Wednesday, March 30, 2016

Big Dada

If you mistyped and where searching for "big data," try this other post. Here we are on 5 February 1916 in the Cabaret Voltaire on the Spiegelgasse, just a few steps from the apartment where Lenin was living in exile and not far from where I lived for a couple of years under a gaslight.

Cabaret Voltaire

Dada represents the total doubt about everything, the absolute individualism and the destruction of ideals and norms hitherto cast in concrete. For example, in Hugo Ball's Lautgedichte (sound poetry) the utterances are decoupled from semantics. This is how a century later naive users misuse Internet search engines and then wonder their queries just return millions of dada, much to the chagrin of the computational linguists trying to design semantic search engines. This is dada. No, it is a trigram. Can a second order Markov model help? Not for this trigram: Google Books thinks, it does not exist. Coming up with a new sentence is so dada.

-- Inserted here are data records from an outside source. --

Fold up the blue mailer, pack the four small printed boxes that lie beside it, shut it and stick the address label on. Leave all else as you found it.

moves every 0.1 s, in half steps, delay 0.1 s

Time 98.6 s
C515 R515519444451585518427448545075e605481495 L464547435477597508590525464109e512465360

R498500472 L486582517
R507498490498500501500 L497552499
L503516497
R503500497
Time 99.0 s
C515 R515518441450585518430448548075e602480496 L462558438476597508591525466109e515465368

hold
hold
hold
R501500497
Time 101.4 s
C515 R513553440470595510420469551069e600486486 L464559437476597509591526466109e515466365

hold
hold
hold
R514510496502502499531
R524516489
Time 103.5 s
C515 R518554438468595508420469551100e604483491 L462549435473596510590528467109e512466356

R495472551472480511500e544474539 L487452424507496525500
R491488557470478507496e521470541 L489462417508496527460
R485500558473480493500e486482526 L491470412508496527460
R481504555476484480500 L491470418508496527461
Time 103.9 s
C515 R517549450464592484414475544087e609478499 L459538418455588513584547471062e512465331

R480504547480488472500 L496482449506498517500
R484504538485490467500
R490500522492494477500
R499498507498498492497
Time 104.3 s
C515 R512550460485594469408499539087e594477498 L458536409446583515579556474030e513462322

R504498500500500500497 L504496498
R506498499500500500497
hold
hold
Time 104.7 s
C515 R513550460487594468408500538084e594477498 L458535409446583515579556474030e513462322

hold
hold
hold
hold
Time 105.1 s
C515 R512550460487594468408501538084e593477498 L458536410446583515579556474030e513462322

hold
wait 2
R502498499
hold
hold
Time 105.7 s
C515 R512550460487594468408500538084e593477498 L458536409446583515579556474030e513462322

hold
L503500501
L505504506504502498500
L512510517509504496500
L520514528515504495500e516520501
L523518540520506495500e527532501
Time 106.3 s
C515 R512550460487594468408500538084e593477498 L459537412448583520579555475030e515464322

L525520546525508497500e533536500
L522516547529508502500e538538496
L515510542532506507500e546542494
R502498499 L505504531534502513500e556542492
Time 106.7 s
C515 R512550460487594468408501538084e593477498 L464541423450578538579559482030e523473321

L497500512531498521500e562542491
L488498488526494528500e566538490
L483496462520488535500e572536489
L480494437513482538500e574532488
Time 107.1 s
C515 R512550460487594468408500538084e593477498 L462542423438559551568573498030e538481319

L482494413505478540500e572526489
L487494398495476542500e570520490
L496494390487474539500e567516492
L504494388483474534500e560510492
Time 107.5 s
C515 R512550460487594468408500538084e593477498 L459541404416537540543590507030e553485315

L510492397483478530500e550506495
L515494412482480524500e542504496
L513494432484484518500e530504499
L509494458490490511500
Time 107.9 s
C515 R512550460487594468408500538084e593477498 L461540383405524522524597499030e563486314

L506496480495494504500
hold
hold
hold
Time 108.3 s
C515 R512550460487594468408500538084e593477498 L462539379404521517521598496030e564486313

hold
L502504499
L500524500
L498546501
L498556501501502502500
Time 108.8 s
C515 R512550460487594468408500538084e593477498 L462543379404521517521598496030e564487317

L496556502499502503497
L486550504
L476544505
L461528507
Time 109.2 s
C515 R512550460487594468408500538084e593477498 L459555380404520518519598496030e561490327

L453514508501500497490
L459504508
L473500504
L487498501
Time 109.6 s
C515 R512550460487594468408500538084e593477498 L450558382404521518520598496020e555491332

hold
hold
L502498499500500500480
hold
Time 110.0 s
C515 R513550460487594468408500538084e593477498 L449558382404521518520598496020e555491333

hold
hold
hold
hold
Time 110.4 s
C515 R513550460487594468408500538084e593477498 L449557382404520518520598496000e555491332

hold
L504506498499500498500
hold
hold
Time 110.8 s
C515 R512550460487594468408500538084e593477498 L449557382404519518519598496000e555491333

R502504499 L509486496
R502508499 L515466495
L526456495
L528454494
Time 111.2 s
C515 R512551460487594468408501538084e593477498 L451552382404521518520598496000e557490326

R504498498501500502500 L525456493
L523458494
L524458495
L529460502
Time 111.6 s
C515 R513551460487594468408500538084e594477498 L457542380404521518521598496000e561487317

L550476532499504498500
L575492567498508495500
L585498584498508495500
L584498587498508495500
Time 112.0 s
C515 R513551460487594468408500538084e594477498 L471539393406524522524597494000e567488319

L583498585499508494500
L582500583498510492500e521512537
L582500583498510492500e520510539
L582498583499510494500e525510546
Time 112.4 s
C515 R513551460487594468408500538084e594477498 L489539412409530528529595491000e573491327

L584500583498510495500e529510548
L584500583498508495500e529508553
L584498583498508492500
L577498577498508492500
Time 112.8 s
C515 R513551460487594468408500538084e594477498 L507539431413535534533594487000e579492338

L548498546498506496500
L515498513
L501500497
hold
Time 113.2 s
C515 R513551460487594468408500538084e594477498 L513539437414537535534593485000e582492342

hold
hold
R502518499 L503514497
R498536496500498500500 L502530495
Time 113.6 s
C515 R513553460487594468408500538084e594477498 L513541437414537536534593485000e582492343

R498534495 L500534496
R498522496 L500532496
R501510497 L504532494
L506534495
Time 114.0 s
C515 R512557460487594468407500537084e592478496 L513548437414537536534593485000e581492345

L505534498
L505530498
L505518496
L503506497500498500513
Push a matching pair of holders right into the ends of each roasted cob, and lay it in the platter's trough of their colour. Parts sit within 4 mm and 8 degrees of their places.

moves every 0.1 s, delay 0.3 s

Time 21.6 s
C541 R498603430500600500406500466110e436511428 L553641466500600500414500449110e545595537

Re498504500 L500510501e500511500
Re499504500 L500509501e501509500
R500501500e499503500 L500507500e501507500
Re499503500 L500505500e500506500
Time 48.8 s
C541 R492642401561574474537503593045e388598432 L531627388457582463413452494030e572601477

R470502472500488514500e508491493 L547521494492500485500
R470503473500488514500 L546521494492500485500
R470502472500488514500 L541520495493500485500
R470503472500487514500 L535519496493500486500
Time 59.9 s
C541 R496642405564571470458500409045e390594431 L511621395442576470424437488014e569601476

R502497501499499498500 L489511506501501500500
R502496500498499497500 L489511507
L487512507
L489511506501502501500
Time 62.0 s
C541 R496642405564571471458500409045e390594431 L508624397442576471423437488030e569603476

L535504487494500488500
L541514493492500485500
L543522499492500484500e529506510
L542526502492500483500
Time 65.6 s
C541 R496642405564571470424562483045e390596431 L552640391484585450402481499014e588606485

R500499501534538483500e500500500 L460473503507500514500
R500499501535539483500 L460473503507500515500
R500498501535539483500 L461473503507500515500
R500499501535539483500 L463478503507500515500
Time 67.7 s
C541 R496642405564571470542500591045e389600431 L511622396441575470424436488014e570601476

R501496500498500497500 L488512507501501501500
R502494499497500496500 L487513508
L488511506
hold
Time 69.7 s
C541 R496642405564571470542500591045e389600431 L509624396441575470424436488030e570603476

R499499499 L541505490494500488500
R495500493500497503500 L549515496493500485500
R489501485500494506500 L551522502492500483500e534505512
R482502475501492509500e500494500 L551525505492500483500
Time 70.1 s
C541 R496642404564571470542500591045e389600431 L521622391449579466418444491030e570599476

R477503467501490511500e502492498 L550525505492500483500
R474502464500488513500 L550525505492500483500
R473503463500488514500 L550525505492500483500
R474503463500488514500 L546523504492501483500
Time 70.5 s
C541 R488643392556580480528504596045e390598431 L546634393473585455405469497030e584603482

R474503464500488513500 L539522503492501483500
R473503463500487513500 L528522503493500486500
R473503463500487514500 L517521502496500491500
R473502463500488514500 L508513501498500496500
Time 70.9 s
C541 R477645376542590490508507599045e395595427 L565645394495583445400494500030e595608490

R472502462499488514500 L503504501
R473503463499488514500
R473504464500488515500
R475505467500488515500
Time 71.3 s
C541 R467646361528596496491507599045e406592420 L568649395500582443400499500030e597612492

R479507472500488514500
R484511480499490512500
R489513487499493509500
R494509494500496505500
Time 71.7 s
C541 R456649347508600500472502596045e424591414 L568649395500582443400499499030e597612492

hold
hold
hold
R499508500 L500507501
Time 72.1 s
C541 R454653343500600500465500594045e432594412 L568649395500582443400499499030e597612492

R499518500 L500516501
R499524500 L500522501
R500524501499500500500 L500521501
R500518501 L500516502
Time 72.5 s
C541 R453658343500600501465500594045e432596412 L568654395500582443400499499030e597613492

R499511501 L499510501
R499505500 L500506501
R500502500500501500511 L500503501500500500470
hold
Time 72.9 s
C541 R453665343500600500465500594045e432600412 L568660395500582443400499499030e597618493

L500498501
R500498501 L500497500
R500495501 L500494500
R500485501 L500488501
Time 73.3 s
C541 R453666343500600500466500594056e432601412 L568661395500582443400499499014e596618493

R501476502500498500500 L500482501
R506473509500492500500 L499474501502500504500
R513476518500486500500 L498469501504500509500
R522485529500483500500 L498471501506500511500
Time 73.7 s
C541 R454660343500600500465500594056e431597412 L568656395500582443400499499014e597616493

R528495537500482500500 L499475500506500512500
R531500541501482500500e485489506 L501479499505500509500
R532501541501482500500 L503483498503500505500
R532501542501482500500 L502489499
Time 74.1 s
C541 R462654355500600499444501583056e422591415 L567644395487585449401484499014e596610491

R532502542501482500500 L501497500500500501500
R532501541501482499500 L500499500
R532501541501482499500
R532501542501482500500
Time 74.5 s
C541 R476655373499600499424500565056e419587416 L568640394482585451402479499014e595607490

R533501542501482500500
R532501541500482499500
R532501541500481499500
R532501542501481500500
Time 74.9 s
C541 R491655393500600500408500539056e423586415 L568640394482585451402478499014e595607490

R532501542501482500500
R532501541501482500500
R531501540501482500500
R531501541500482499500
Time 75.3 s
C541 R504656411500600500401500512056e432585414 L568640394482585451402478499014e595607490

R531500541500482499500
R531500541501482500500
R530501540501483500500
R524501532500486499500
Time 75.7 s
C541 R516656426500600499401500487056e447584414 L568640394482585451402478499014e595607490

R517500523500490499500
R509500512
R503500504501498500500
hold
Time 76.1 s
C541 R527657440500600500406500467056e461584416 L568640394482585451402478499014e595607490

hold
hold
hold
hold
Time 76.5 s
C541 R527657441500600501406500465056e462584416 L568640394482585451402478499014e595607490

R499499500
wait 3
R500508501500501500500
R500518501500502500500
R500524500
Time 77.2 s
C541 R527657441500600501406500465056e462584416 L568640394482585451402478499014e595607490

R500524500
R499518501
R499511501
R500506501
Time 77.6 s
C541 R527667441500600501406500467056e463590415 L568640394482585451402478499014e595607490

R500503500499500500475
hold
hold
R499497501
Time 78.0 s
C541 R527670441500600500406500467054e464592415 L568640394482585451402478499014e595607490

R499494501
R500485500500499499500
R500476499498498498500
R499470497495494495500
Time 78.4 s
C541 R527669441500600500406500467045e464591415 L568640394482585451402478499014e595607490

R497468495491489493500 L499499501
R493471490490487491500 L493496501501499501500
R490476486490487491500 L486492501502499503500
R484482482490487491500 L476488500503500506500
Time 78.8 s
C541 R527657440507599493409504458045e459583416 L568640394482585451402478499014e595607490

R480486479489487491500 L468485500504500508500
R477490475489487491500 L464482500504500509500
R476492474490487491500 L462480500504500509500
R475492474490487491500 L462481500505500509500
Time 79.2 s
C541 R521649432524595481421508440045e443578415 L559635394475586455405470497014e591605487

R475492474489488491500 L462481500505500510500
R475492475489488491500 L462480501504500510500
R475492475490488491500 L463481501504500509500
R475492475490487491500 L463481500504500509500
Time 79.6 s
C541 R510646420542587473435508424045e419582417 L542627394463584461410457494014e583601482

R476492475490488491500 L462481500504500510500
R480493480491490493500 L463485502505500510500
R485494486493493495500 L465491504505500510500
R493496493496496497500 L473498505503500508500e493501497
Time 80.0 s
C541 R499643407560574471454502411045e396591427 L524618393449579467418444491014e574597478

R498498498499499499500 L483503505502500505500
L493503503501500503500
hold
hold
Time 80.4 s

The dadaists were displeased with science, which they judged to be elitist and far from any comprehensibility and sensuality. Maybe they were not completely right, considering what was happening in theoretical physics around that time. But certainly, today science is more dada, when fresh laureates dance their Ph.D. You can win a trip to Stanford and visit me, just a few steps away, under an LED lamppost.